How to Start the Personalization Journey

Obviously, a bank can’t just personalize all interactions by merely wanting to do so. Like all efforts that evolve the bank and its business model, banks should follow a process. Our suggested steps are:

1. Set your three-to-five-year vision defining the type of personalization that customers would be presented throughout their banking journey.

2. Build internal alignment. Personalization will require a coordination of data, content, governance, distribution channels, media, compliance workflow and measurement. If all these functions don’t sit within your specific domain of responsibility, then you’ll need to create a “personalization ecosystem” marching in step.  

3. Assess your marketing capabilities, data environment, content-creation process and partner relationships. Questions to consider include:

a. Do you have the building blocks already in place, but perhaps under-utilized, or in need of upgrade?
b. What gaps do you have in your capabilities that require filling?
c. Which partners can you leverage to help you fill gaps?

4. Velocity is key. Review internal processes (such as legal- and compliance review and marketing workflow) to define your ability to keep pace. Assess all processes and operating models to understand potential inhibitors.

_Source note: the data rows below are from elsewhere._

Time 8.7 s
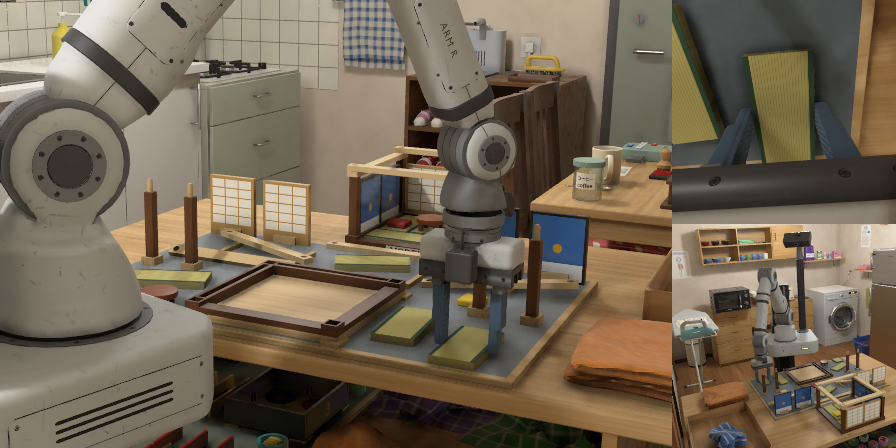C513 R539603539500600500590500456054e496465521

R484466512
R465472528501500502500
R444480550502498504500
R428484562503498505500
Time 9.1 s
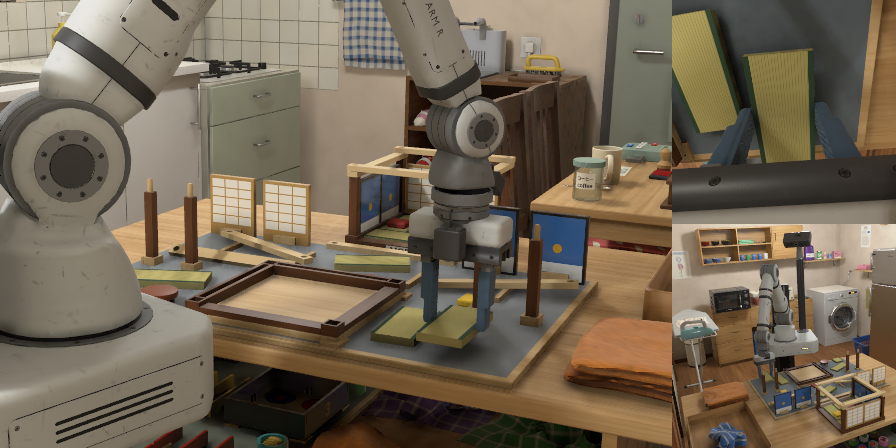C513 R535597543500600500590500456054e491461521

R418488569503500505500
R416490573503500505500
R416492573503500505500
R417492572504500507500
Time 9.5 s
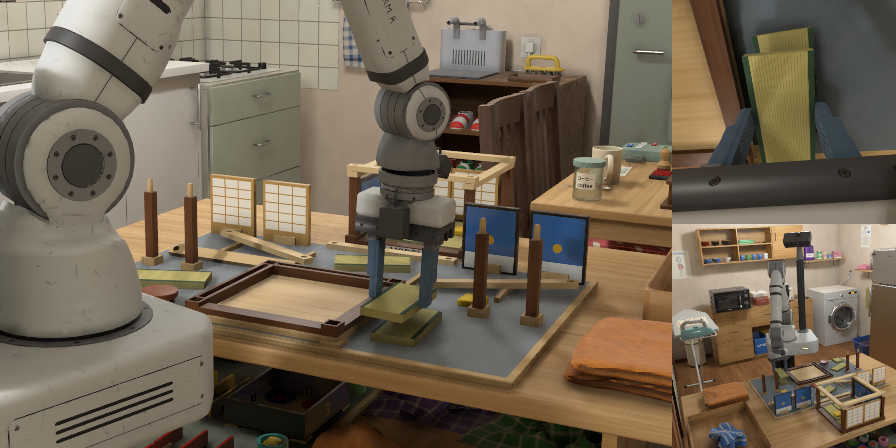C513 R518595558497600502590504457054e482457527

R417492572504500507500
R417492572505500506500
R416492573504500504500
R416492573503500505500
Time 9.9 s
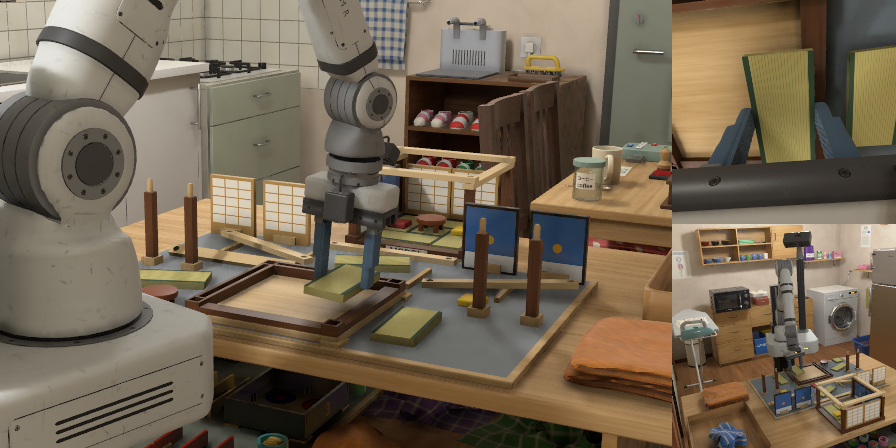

5. Determine the readiness of the activation channels (online & mobile banking, email, SMS and site) to accept a higher velocity of content. Questions to consider:

a. What constraints do you have? 
b. What’s in your direct control? 
c. What will require third-party involvement?

6. Build a pragmatic year one and year two roadmap, based on the results of the points above, addressing gaps, challenges, specific objectives and key results.

Figure 1. Personalization Maturity Curve

The journey towards the desired personalization state is an incremental one. We have defined three stages in that journey (see figure 1):

Static: This stage is where most organizations currently operate. Personalization, if any, is limited to specific channels, relying on low levels of technology, and are employed in more of a shotgun approach. Personalization begins by using customer-defined characteristics such as preferences.

Rules-based: As organizations start to apply segmentation to their personalization efforts, different experiences may be presented based on assumptions made on what segment a specific customer may belong to. Technology use here is reliant on simple “if-then” algorithms with some connections between channels.

Behavioral: When the organization’s capabilities move to this stage, customers may experience personalization that is specific to them and their exhibited behaviors. Such levels of personalization require machine learning technology, coordinated data routines and integration across channels. Even within this stage there are levels where behavioral-based personalization starts slow within a channel or even just a single kind of experience building up to the full target state.

Meet Expectations or Expect to Fall Behind

Building a personalization capability to match the expectations of the modern banking consumer is a complicated task. However, it is one that is required to maintain or improve a bank’s position in the market.

Ultimately, customers already expect that banks know them and provide relevant offers, content and personalized support based on who they are, where they are in the customer journey and what they’re doing. If banks don’t meet these expectations, they will fall behind the competition and may never recover.